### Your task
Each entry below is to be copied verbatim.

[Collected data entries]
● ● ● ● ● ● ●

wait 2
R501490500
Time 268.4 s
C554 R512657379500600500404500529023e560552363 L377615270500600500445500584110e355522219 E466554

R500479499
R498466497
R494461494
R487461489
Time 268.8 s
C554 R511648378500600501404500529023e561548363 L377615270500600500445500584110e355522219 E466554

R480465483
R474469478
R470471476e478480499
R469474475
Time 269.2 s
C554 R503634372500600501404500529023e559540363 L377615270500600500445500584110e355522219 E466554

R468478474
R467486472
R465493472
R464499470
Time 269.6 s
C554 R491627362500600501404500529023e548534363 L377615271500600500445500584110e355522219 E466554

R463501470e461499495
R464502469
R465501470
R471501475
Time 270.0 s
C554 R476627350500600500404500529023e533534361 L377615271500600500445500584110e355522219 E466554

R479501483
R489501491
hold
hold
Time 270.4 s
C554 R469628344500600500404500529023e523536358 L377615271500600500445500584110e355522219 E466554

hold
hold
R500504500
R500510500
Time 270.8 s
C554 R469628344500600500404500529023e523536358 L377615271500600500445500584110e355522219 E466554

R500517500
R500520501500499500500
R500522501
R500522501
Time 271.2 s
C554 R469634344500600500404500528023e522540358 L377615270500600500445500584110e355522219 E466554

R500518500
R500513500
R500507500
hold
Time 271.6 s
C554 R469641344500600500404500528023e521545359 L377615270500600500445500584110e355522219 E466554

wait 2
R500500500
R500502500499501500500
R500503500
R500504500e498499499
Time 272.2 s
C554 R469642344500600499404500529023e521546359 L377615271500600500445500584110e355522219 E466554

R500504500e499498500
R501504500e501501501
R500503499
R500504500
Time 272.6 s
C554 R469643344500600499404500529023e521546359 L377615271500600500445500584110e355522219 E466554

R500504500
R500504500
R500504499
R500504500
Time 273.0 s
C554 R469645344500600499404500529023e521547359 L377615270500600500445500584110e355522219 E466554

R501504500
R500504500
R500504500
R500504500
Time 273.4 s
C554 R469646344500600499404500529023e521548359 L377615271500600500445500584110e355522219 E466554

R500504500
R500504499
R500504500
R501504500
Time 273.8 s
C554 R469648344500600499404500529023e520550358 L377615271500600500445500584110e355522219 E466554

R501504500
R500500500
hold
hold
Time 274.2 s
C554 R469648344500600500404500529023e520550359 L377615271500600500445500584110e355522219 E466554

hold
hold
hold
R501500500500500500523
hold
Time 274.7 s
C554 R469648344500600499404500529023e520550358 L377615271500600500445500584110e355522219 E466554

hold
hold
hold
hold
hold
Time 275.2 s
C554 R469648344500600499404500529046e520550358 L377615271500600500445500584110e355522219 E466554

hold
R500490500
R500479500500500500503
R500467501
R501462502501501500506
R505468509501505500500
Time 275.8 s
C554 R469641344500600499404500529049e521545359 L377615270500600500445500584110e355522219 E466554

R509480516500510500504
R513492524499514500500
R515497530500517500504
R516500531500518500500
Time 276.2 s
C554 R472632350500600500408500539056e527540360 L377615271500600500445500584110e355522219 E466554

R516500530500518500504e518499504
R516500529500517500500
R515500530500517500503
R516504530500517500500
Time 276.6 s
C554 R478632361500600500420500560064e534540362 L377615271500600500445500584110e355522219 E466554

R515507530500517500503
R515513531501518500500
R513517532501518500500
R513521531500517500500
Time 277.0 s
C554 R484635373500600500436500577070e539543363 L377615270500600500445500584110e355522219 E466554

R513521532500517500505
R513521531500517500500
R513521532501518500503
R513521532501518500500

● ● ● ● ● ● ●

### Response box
wait 2
R501490500
Time 268.4 s
C554 R512657379500600500404500529023e560552363 L377615270500600500445500584110e355522219 E466554

R500479499
R498466497
R494461494
R487461489
Time 268.8 s
C554 R511648378500600501404500529023e561548363 L377615270500600500445500584110e355522219 E466554

R480465483
R474469478
R470471476e478480499
R469474475
Time 269.2 s
C554 R503634372500600501404500529023e559540363 L377615270500600500445500584110e355522219 E466554

R468478474
R467486472
R465493472
R464499470
Time 269.6 s
C554 R491627362500600501404500529023e548534363 L377615271500600500445500584110e355522219 E466554

R463501470e461499495
R464502469
R465501470
R471501475
Time 270.0 s
C554 R476627350500600500404500529023e533534361 L377615271500600500445500584110e355522219 E466554

R479501483
R489501491
hold
hold
Time 270.4 s
C554 R469628344500600500404500529023e523536358 L377615271500600500445500584110e355522219 E466554

hold
hold
R500504500
R500510500
Time 270.8 s
C554 R469628344500600500404500529023e523536358 L377615271500600500445500584110e355522219 E466554

R500517500
R500520501500499500500
R500522501
R500522501
Time 271.2 s
C554 R469634344500600500404500528023e522540358 L377615270500600500445500584110e355522219 E466554

R500518500
R500513500
R500507500
hold
Time 271.6 s
C554 R469641344500600500404500528023e521545359 L377615270500600500445500584110e355522219 E466554

wait 2
R500500500
R500502500499501500500
R500503500
R500504500e498499499
Time 272.2 s
C554 R469642344500600499404500529023e521546359 L377615271500600500445500584110e355522219 E466554

R500504500e499498500
R501504500e501501501
R500503499
R500504500
Time 272.6 s
C554 R469643344500600499404500529023e521546359 L377615271500600500445500584110e355522219 E466554

R500504500
R500504500
R500504499
R500504500
Time 273.0 s
C554 R469645344500600499404500529023e521547359 L377615270500600500445500584110e355522219 E466554

R501504500
R500504500
R500504500
R500504500
Time 273.4 s
C554 R469646344500600499404500529023e521548359 L377615271500600500445500584110e355522219 E466554

R500504500
R500504499
R500504500
R501504500
Time 273.8 s
C554 R469648344500600499404500529023e520550358 L377615271500600500445500584110e355522219 E466554

R501504500
R500500500
hold
hold
Time 274.2 s
C554 R469648344500600500404500529023e520550359 L377615271500600500445500584110e355522219 E466554

hold
hold
hold
R501500500500500500523
hold
Time 274.7 s
C554 R469648344500600499404500529023e520550358 L377615271500600500445500584110e355522219 E466554

hold
hold
hold
hold
hold
Time 275.2 s
C554 R469648344500600499404500529046e520550358 L377615271500600500445500584110e355522219 E466554

hold
R500490500
R500479500500500500503
R500467501
R501462502501501500506
R505468509501505500500
Time 275.8 s
C554 R469641344500600499404500529049e521545359 L377615270500600500445500584110e355522219 E466554

R509480516500510500504
R513492524499514500500
R515497530500517500504
R516500531500518500500
Time 276.2 s
C554 R472632350500600500408500539056e527540360 L377615271500600500445500584110e355522219 E466554

R516500530500518500504e518499504
R516500529500517500500
R515500530500517500503
R516504530500517500500
Time 276.6 s
C554 R478632361500600500420500560064e534540362 L377615271500600500445500584110e355522219 E466554

R515507530500517500503
R515513531501518500500
R513517532501518500500
R513521531500517500500
Time 277.0 s
C554 R484635373500600500436500577070e539543363 L377615270500600500445500584110e355522219 E466554

R513521532500517500505
R513521531500517500500
R513521532501518500503
R513521532501518500500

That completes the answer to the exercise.